By: Ann M. Swank
When was the first time you asked yourself, “Am I getting old?” Was it that time you felt your heart beating faster as you climbed the stairs? Or the time your legs began to shake just carrying the grocery bags from the car? Or when your joints and muscles felt stiff when you woke up one morning?
Many changes associated with aging mimic changes associated with reduced fitness. Examples include body composition shifts, reduced bone density and reduced muscular and cardiovascular fitness.
While some of these changes are inevitable, many are related to changes in lifestyle, in particular to reduced physical activity, which often occurs as we age.
Although we cannot turn back the hands of time, perhaps we can slow them down just a bit.

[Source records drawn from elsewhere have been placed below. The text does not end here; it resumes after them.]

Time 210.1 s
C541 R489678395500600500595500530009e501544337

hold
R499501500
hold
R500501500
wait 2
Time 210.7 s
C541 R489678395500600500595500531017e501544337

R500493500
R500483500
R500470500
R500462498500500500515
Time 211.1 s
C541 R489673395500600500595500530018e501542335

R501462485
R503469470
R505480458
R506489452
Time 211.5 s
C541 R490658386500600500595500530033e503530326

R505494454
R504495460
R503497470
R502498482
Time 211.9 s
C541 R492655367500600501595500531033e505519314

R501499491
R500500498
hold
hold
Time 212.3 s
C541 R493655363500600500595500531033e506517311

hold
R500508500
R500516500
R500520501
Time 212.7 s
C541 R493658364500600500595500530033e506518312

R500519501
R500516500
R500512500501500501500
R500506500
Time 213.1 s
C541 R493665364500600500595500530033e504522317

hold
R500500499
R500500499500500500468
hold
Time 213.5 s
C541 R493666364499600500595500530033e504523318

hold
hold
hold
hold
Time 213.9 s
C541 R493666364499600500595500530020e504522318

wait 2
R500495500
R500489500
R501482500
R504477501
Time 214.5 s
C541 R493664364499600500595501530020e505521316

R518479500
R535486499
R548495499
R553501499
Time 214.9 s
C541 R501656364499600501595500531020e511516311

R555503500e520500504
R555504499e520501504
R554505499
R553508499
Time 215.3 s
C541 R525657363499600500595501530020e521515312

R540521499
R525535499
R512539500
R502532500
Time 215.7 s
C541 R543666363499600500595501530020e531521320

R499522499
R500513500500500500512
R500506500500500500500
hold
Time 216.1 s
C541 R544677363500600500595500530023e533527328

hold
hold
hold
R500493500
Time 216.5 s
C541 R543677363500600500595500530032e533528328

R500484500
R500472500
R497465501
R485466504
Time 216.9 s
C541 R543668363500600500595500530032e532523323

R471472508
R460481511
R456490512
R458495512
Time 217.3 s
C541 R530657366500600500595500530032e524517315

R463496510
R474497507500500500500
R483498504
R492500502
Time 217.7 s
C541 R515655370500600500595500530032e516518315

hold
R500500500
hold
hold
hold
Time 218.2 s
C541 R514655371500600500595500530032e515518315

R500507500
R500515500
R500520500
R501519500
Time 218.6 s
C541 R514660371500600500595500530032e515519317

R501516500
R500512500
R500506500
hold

Our Bodies, Ourselves—And How Physical Activity Help
Body composition changes, including reduced muscle mass and increased fat mass (the “evil spread”), are due in part to a decrease in metabolic rate that comes with age. In addition, by the middle of the third decade, we lose on average about 1 percent of bone mass per year, contributing to reduced bone density and osteoporosis.
Activities that can most affect body composition are those that can be performed for relatively long durations and thus burn calories. Walking, jogging, cycling, swimming, rowing and the like—these so-called large-muscle-group activities fall into this category. Bone density and metabolic rate are influenced most through weight-bearing activities such as walking and jogging, while non-weight-bearing activities such as cycling and swimming may not be as helpful. Weight training assists in maintaining metabolic rate, muscle mass and bone density. The feeling of “stiffness” associated with reduced joint flexibility or range of motion is also found with advancing age. A flexibility routine should include slow, static stretching from head to toe and can be practiced on your own or in a group yoga, tai chi or other program that emphasizes pain-free movements that go through the range of motion of each joint.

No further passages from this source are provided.